Top official urges SA to intensify pressure on Israel
FOREIGN diplomats based in South Africa and civil society organisations came together at the Department of International Relations and Trade yesterday to commemorate the UN International Day of Solidarity with the Palestinian people.
The keynote speaker was Nabil Shaath, the adviser to Palestinian President Mahmoud Abbas, who previously held various cabinet posts, including the first foreign minister of the Palestinian Authority, and acting prime minister.
Shaath met with President Jacob Zuma on Monday night. He told the audience at the department: “President Zuma told me that South Africa won’t compromise on Palestinian rights…”.
Shaath claims the current peace process has not met with spectacular success, and that his people are still not free while living under occupation.
“The starting point is to draw the border along the 1967 lines, to where Israel must withdraw,” Shaath said. He lamented the fact that the movement of Palestinians continues to be regulated and restricted, and that they are deprived of water resources.
“The Israelis have taken 93% of the water of the West Bank and given it to 600 000 illegal settlers.
“Only 7% of the water has been allocated for 5 million Palestinians,” he said.
On the issue of the Boycott, Divestment and Sanctions Campaign (BDS) Shaath said: “While the Palestinian government does not speak for BDS, the movement does put pressure to get Israel to end its colonial settlement project.
“This type of pressure is what helped to end the apartheid regime in South Africa,” he pointed out.
“The objective is to make the occupation costly for Israel, so that it will abandon the occupation and go to negotiations in a non-violent way,” Shaath told the gathering.
Ben Swartz, the head of the South African Zionist Federation has responded to Shaath’s remarks on the BDS movement, saying: “Israel has shown the world time and again they are ready to negotiate.”
“Sadly, the more pressure that is applied on Israel by external parties to the conflict – the less accommodating an Israeli government is likely to be.

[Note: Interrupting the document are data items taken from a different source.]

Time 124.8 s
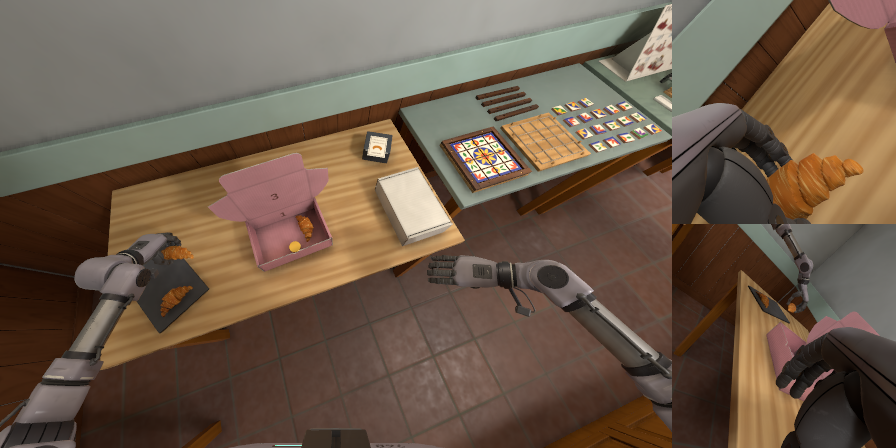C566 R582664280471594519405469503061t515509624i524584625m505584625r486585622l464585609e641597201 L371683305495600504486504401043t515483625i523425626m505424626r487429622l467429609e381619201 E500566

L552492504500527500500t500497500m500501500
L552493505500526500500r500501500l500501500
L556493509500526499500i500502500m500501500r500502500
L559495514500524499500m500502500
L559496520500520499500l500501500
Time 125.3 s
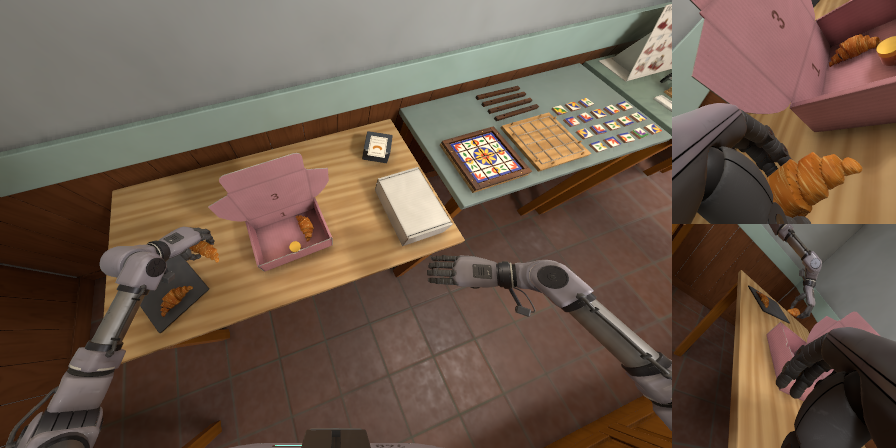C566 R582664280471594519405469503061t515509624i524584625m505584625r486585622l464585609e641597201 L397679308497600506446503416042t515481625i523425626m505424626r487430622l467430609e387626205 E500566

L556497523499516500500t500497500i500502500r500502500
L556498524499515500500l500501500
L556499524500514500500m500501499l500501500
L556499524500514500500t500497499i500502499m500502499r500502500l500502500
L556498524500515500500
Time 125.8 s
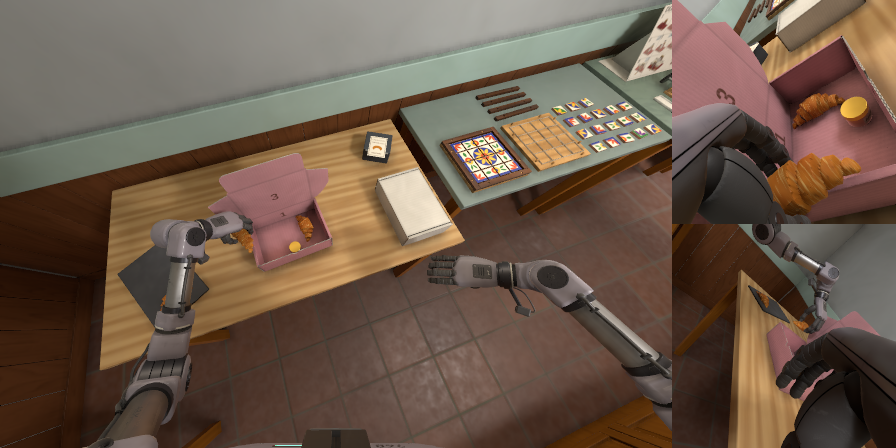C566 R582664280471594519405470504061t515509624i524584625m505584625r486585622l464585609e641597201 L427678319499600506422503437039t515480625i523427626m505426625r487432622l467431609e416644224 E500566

“What would seem to be well intended by the ANC will simply contribute to a delay in the parties going to the negotiating table and prevent finding a fair solution to this very painful conflict,” Swartz added.
“Israel is the 3 700-year-old historical, biblical, cultural and legal homeland of the Jewish people. The only solution to the conflict is to ensure the negotiation of two states for two people (one for Jews and one for the Palestinians) living side by side in peace, dignity and security.”
Swartz said: “The only way to achieve that is through direct negotiations between the two peoples. BDS tactics simply push the two parties further apart.”
On the issue of downgrading the South African embassy in Tel Aviv, Shaath said: “We feel any step South Africa takes to give notice to Israel that South Africa is with the Palestinians and their rights, like downgrading the embassy in Tel Aviv, is a political statement and should be supported as such.”
Shaath noted that when Venezuela decided to break diplomatic relations with Israel, their representative office in Ramallah was not affected.
“Israel does not want a total disruption of relations with South Africa,” Shaath added.